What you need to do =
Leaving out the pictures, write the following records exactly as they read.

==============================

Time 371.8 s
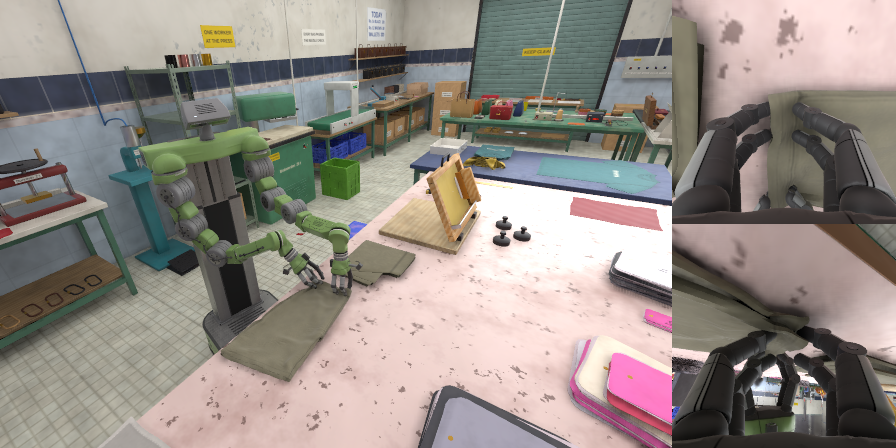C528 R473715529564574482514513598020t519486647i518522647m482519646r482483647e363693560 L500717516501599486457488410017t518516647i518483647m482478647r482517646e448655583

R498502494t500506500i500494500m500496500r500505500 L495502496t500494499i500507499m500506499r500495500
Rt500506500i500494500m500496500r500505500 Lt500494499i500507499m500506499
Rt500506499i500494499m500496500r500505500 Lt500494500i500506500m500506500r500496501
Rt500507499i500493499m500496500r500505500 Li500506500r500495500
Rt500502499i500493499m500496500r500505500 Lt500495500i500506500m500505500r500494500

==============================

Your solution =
Time 371.8 s
C528 R473715529564574482514513598020t519486647i518522647m482519646r482483647e363693560 L500717516501599486457488410017t518516647i518483647m482478647r482517646e448655583

R498502494t500506500i500494500m500496500r500505500 L495502496t500494499i500507499m500506499r500495500
Rt500506500i500494500m500496500r500505500 Lt500494499i500507499m500506499
Rt500506499i500494499m500496500r500505500 Lt500494500i500506500m500506500r500496501
Rt500507499i500493499m500496500r500505500 Li500506500r500495500
Rt500502499i500493499m500496500r500505500 Lt500495500i500506500m500505500r500494500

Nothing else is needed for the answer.